Si vous fautez, vous serez réprimandé de manière juste et sévère. J'y veillerai. Je suis votre unique supérieur hiérarchique ici, et je ne vous conseille pas de me manquer de respect. N'oubliez pas que vous faites la fierté de vos familles en arrivant ici, en donnant vos services dévoués au bien-être de notre Souverain. Sur-ce, le premier cours de la matinée va commencer, vous pourrez ensuite découvrir vos quartiers. »

Monsieur Le Grand, Premier Ecuyer de France, venait de terminer son discours de bienvenue au nouveau groupe de pages du roi. Le groupe, composé d'une vingtaine de petits nobles, tous âgés d'une quinzaine d'années, suivit respectueusement leur supérieur dans l'enceinte même de la Grand Ecurie. Il était 8h45 et beaucoup d'entre eux arrivaient d'un long voyage éreintant.

Guillaume de Sainte-Hermine, un jeune garçon souvent admiré pour la pâleur de sa peau, ses cheveux déjà blancs attachés en queue de cheval et ses yeux bleus profonds jetait un coup d'œil à sa montre à gousset, regrettant de ne pas avoir fait de sieste dans la voiture, comme lui avait préconisé sa mère. Ça n'était pas entièrement sa faute, il se faisait une telle joie d'intégrer l'Ecole des pages, dont il avait tant rêvé, qu'il avait été trop excité pour dormir.

Il observait discrètement son voisin de droite, un garçon à la peau beaucoup plus mate, mais dont la profondeur des traits et la noirceur toute particulière de ses cheveux lui rendaient toute sa beauté.

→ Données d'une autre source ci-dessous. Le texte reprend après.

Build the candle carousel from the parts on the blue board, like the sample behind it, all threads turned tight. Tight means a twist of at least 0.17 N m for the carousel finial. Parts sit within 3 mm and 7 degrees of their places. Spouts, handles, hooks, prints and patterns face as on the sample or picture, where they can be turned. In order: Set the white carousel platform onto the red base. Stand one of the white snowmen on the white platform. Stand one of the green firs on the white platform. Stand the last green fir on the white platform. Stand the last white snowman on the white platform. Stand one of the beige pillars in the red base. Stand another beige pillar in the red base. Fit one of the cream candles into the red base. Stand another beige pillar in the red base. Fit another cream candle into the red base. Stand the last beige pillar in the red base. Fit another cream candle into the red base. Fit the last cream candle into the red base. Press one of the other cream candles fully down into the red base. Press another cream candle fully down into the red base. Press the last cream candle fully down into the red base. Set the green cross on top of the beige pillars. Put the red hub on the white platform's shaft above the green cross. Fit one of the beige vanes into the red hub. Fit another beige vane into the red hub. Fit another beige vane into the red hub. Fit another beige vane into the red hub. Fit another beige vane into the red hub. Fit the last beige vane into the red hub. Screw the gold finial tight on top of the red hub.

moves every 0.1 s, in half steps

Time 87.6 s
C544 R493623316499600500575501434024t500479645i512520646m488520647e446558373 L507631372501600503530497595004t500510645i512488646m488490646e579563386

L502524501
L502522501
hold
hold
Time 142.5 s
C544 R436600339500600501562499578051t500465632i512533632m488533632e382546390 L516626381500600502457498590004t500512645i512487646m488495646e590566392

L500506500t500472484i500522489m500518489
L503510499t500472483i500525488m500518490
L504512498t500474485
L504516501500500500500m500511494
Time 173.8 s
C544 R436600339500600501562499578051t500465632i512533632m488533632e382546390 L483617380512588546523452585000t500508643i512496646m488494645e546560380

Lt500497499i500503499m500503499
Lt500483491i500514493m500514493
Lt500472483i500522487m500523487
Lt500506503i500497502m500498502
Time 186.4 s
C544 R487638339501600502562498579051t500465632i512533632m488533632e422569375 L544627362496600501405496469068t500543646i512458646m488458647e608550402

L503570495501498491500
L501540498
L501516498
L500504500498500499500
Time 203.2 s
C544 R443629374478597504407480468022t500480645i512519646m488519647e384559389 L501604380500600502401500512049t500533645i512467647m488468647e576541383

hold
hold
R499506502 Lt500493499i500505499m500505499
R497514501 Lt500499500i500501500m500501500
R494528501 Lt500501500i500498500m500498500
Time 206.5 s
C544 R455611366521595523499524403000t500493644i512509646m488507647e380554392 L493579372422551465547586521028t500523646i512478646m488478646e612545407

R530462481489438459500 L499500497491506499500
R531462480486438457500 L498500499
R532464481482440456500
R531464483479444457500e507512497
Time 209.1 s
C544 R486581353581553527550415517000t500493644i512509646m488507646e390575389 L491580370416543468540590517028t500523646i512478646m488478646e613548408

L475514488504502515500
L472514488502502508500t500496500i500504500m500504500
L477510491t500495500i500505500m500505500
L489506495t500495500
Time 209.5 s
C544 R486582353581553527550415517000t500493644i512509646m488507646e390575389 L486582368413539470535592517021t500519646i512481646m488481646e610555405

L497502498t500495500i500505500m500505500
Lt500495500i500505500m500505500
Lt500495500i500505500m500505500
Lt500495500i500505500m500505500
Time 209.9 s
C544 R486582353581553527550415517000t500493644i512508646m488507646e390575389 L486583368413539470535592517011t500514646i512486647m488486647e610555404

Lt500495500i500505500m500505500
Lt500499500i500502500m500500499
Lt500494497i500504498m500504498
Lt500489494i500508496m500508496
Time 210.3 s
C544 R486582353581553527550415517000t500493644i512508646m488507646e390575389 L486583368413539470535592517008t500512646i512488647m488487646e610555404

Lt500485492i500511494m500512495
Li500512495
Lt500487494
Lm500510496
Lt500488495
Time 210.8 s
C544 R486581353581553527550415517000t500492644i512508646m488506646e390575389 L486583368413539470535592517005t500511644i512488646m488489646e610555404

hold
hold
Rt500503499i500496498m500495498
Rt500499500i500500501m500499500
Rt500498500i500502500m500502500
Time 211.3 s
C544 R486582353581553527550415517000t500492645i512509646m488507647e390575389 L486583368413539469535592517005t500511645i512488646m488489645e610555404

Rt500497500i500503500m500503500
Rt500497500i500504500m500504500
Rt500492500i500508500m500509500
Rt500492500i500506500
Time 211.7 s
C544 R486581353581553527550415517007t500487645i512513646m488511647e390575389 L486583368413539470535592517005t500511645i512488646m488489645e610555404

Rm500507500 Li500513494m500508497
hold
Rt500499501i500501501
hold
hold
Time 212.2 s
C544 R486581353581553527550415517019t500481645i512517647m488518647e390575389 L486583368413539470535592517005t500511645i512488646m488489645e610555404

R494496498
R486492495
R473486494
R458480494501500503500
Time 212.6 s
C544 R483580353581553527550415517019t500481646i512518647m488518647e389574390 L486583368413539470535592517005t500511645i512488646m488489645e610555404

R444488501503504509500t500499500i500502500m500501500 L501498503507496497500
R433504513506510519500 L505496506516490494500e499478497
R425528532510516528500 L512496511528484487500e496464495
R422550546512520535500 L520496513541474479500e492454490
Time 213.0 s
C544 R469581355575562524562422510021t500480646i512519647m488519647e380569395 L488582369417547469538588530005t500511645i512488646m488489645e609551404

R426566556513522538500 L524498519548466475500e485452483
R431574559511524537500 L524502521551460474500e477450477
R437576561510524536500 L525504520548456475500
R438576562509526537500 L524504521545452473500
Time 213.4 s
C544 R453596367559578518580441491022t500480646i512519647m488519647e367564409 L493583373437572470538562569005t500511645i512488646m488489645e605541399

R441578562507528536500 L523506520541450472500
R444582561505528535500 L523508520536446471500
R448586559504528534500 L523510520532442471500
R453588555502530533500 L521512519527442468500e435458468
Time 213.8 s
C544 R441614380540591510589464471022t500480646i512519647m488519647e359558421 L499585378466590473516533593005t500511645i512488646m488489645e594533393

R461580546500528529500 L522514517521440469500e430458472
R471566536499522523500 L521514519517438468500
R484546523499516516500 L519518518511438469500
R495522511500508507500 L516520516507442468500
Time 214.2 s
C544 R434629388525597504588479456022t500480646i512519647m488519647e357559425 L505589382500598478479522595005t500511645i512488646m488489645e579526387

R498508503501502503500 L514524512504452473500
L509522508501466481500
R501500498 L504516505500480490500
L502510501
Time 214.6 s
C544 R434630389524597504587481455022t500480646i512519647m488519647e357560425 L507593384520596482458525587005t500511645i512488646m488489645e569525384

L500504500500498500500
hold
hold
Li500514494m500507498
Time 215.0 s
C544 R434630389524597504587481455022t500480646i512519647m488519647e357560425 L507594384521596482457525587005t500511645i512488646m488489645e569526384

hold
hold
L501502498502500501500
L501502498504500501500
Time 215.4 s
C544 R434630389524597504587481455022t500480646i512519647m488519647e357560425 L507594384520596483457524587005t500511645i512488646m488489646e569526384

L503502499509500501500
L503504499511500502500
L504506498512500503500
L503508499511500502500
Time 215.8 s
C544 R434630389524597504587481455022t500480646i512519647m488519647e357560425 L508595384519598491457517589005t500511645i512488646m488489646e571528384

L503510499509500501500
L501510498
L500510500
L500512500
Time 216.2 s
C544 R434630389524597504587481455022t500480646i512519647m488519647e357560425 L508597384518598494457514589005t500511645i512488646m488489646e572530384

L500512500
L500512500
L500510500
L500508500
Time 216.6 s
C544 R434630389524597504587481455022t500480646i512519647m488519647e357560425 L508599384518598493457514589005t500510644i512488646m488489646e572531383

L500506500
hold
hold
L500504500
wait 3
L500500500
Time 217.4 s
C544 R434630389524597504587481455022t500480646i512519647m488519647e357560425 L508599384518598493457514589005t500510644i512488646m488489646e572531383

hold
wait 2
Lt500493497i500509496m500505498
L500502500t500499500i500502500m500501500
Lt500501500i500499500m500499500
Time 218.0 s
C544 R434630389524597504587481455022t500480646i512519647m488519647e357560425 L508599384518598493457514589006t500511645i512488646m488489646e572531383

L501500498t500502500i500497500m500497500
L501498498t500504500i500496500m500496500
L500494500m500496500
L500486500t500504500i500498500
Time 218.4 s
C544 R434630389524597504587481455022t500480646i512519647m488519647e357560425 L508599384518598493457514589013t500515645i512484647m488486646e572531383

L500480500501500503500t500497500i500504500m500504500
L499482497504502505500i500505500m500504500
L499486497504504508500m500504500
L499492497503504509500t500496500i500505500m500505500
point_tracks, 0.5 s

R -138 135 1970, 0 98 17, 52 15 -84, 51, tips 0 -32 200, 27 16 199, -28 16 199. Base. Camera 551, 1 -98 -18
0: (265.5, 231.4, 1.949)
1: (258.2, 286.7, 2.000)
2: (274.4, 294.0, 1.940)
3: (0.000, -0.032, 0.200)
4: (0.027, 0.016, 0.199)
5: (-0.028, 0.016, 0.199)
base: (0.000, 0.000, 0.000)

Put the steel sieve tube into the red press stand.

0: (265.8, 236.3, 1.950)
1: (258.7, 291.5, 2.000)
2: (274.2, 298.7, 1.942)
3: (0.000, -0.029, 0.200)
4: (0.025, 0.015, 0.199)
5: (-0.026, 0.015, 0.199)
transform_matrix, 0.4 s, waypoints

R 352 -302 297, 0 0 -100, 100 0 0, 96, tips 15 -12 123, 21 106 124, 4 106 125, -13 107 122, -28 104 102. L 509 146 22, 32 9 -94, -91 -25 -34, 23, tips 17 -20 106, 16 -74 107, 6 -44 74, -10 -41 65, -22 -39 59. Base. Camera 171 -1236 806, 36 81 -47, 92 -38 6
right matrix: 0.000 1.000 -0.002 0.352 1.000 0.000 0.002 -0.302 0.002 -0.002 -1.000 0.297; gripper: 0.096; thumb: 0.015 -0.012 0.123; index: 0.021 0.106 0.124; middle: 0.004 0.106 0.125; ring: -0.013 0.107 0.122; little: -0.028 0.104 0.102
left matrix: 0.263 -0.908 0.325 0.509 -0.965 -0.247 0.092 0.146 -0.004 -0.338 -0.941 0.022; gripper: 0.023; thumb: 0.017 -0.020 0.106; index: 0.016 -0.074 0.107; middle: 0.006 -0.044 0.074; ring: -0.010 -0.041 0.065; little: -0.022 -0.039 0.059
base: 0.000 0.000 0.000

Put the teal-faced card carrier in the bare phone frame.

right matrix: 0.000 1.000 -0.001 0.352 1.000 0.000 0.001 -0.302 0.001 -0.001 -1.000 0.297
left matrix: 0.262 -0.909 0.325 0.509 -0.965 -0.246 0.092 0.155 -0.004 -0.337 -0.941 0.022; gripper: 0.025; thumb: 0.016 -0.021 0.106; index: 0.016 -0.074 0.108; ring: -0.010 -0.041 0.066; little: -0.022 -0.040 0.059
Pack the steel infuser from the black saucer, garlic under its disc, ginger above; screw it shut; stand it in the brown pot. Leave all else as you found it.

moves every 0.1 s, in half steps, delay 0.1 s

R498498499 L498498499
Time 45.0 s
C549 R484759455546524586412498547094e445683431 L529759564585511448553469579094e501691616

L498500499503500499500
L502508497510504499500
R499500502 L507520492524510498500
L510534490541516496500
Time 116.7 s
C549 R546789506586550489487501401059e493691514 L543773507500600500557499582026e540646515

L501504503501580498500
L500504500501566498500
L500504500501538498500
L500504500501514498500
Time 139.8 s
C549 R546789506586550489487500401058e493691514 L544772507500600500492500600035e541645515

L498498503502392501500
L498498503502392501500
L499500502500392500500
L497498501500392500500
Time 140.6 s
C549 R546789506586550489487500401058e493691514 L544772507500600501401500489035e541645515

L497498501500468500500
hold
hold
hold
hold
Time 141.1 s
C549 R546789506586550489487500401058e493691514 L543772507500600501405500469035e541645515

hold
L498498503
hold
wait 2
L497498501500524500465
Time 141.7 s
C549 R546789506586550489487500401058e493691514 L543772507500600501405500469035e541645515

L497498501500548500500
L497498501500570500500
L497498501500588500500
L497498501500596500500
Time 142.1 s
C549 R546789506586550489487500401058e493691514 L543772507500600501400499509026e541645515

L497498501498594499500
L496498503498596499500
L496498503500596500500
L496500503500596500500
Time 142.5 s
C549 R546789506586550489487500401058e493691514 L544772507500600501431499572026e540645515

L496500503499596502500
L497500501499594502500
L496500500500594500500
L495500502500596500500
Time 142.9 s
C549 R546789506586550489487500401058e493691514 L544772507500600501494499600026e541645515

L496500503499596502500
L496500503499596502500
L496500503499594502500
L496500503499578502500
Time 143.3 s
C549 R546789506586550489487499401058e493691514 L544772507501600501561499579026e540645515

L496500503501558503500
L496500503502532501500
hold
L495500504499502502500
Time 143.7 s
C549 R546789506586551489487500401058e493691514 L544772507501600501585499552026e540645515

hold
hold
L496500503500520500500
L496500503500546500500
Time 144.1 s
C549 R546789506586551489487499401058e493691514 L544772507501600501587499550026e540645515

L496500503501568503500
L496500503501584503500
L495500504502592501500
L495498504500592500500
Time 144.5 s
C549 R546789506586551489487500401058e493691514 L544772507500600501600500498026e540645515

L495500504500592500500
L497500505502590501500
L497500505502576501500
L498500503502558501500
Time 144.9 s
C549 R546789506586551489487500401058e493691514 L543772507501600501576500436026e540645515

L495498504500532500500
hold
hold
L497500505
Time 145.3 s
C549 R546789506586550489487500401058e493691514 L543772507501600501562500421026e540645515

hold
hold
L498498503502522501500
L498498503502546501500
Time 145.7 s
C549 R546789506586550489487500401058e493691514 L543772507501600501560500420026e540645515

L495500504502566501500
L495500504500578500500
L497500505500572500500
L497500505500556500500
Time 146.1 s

Les pages de la Grande Ecurie étaient jugés sur plusieurs critères : ils devaient descendre d'au moins deux-cent ans de noblesse directe, posséder une somme de six-cents livres destinée aux petites dépenses et être beau et bien mis. Guillaume de Sainte-Hermine remplissait les critères haut la main. Sa famille étant assez connue, il n'avait eu aucun doute quant à sa sélection pour intégrer l'Ecole. Promis depuis ses six ans à Eléonore de Sainte-Hermine, sa cousine, avec laquelle il avait passé la majorité de son enfance, Guillaume comptait profiter de ces quelques années à Versailles pour s'amuser avec des garçons de son âge, loin des devoirs familiaux, ce qui ne lui était encore jamais arrivé. Son oncle, le Comte Almaviva vivait également à Versailles, et avait promis à ses parents de veiller à ce qu'il ne lui arrive rien en partant si loin de chez lui pour la première fois. En bref, Guillaume explosait intérieurement de joie, et ne comptait pas attendre longtemps avant d'établir des contacts avec les autres adolescents.

Après avoir monté trois étages, les étudiants entrèrent dans une vaste salle de classe comportant un grand tableau noir, un large pupitre sur une estrade, et plusieurs petits pupitres en bois, munis d'encriers et de plumes, devant lesquels s'assirent les pages.

« Bonjour, je m'appelle Monsieur Sully, et je serai votre maître de Mathématiques. »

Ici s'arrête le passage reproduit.